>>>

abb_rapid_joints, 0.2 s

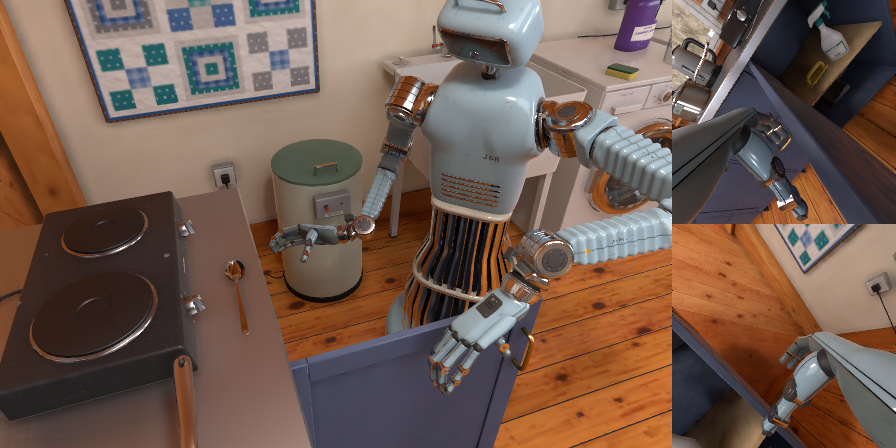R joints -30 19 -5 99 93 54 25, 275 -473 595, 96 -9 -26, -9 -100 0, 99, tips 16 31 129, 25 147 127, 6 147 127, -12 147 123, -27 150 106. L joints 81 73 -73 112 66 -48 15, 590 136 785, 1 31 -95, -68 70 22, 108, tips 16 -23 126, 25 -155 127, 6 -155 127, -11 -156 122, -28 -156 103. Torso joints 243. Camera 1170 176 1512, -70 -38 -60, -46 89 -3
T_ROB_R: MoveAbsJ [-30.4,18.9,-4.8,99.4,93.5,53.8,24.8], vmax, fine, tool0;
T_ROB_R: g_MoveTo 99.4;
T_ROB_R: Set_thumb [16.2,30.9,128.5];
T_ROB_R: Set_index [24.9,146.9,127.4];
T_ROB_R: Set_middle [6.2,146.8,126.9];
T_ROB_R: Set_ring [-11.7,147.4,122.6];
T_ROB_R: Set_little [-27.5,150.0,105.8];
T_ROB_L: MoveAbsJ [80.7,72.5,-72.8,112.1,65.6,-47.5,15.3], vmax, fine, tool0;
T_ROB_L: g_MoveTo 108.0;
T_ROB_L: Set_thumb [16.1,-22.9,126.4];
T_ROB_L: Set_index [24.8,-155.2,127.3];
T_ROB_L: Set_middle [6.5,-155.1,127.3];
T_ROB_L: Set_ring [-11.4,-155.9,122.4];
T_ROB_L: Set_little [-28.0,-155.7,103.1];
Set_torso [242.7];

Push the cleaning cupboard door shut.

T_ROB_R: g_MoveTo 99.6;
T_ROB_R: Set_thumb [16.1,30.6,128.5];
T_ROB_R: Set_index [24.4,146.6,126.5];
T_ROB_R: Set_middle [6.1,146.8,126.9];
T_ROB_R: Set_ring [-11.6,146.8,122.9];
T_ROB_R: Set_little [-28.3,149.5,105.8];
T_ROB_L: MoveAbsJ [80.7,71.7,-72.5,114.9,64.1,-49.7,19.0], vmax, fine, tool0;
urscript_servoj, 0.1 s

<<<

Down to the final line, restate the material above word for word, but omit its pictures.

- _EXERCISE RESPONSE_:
abb_rapid_joints, 0.2 s

R joints -30 19 -5 99 93 54 25, 275 -473 595, 96 -9 -26, -9 -100 0, 99, tips 16 31 129, 25 147 127, 6 147 127, -12 147 123, -27 150 106. L joints 81 73 -73 112 66 -48 15, 590 136 785, 1 31 -95, -68 70 22, 108, tips 16 -23 126, 25 -155 127, 6 -155 127, -11 -156 122, -28 -156 103. Torso joints 243. Camera 1170 176 1512, -70 -38 -60, -46 89 -3
T_ROB_R: MoveAbsJ [-30.4,18.9,-4.8,99.4,93.5,53.8,24.8], vmax, fine, tool0;
T_ROB_R: g_MoveTo 99.4;
T_ROB_R: Set_thumb [16.2,30.9,128.5];
T_ROB_R: Set_index [24.9,146.9,127.4];
T_ROB_R: Set_middle [6.2,146.8,126.9];
T_ROB_R: Set_ring [-11.7,147.4,122.6];
T_ROB_R: Set_little [-27.5,150.0,105.8];
T_ROB_L: MoveAbsJ [80.7,72.5,-72.8,112.1,65.6,-47.5,15.3], vmax, fine, tool0;
T_ROB_L: g_MoveTo 108.0;
T_ROB_L: Set_thumb [16.1,-22.9,126.4];
T_ROB_L: Set_index [24.8,-155.2,127.3];
T_ROB_L: Set_middle [6.5,-155.1,127.3];
T_ROB_L: Set_ring [-11.4,-155.9,122.4];
T_ROB_L: Set_little [-28.0,-155.7,103.1];
Set_torso [242.7];

Push the cleaning cupboard door shut.

T_ROB_R: g_MoveTo 99.6;
T_ROB_R: Set_thumb [16.1,30.6,128.5];
T_ROB_R: Set_index [24.4,146.6,126.5];
T_ROB_R: Set_middle [6.1,146.8,126.9];
T_ROB_R: Set_ring [-11.6,146.8,122.9];
T_ROB_R: Set_little [-28.3,149.5,105.8];
T_ROB_L: MoveAbsJ [80.7,71.7,-72.5,114.9,64.1,-49.7,19.0], vmax, fine, tool0;
urscript_servoj, 0.1 s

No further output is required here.